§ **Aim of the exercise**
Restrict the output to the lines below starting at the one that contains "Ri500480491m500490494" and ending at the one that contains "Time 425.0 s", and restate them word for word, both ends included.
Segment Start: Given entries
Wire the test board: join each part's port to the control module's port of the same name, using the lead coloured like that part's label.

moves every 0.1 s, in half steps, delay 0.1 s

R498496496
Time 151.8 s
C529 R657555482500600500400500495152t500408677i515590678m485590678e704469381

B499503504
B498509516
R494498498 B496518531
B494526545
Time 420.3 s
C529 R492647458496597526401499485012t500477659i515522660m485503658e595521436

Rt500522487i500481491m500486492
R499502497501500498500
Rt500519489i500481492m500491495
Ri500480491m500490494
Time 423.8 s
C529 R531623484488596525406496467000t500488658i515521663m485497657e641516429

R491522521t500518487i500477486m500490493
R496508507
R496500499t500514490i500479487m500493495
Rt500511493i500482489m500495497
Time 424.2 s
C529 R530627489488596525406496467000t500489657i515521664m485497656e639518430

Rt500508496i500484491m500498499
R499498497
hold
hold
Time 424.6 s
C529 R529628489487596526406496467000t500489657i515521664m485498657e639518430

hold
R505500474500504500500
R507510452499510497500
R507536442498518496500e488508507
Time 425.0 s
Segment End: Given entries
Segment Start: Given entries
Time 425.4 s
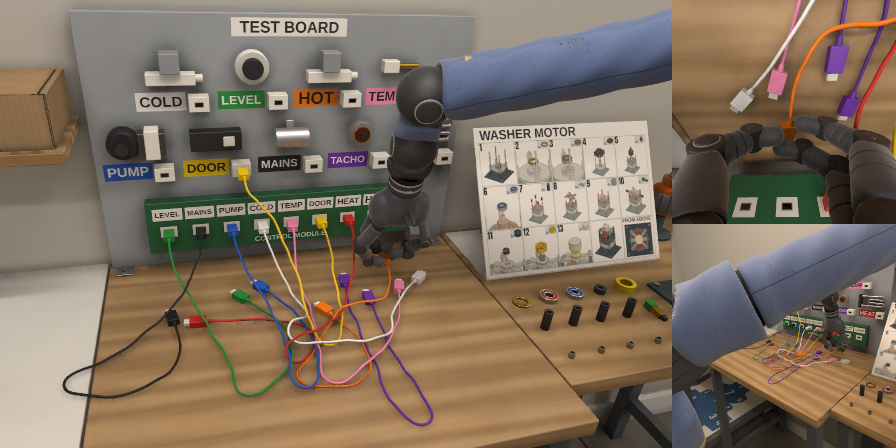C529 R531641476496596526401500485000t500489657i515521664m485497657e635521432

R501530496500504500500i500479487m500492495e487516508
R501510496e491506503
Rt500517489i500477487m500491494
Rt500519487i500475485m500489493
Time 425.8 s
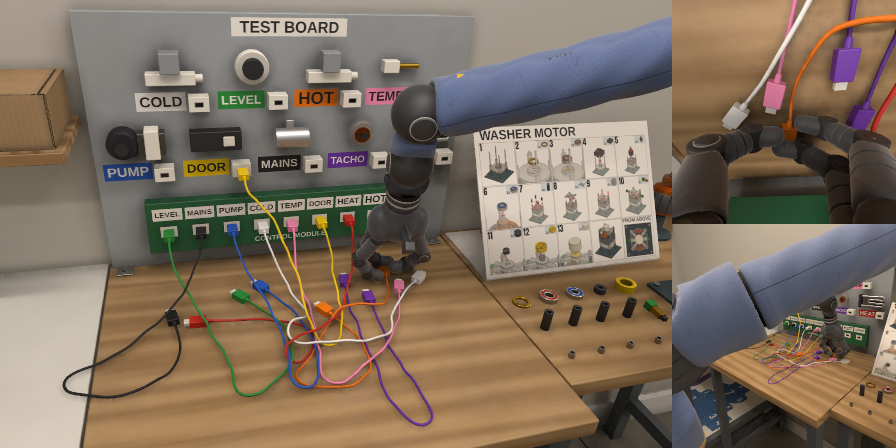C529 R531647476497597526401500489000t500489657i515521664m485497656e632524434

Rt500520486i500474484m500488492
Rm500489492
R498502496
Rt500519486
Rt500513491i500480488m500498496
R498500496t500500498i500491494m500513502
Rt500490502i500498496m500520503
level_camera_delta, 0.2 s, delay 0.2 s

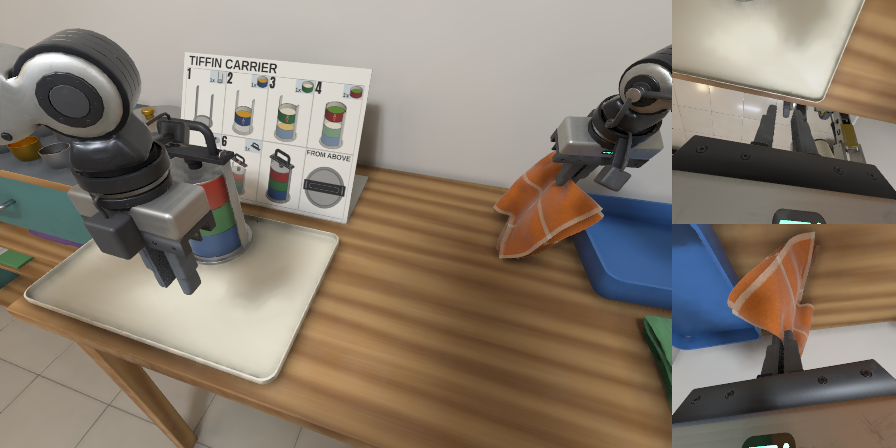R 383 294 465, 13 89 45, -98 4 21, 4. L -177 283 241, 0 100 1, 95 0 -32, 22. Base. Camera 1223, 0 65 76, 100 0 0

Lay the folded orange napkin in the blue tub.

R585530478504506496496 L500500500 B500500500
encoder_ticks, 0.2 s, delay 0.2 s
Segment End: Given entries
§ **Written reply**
Ri500480491m500490494
Time 423.8 s
C529 R531623484488596525406496467000t500488658i515521663m485497657e641516429

R491522521t500518487i500477486m500490493
R496508507
R496500499t500514490i500479487m500493495
Rt500511493i500482489m500495497
Time 424.2 s
C529 R530627489488596525406496467000t500489657i515521664m485497656e639518430

Rt500508496i500484491m500498499
R499498497
hold
hold
Time 424.6 s
C529 R529628489487596526406496467000t500489657i515521664m485498657e639518430

hold
R505500474500504500500
R507510452499510497500
R507536442498518496500e488508507
Time 425.0 s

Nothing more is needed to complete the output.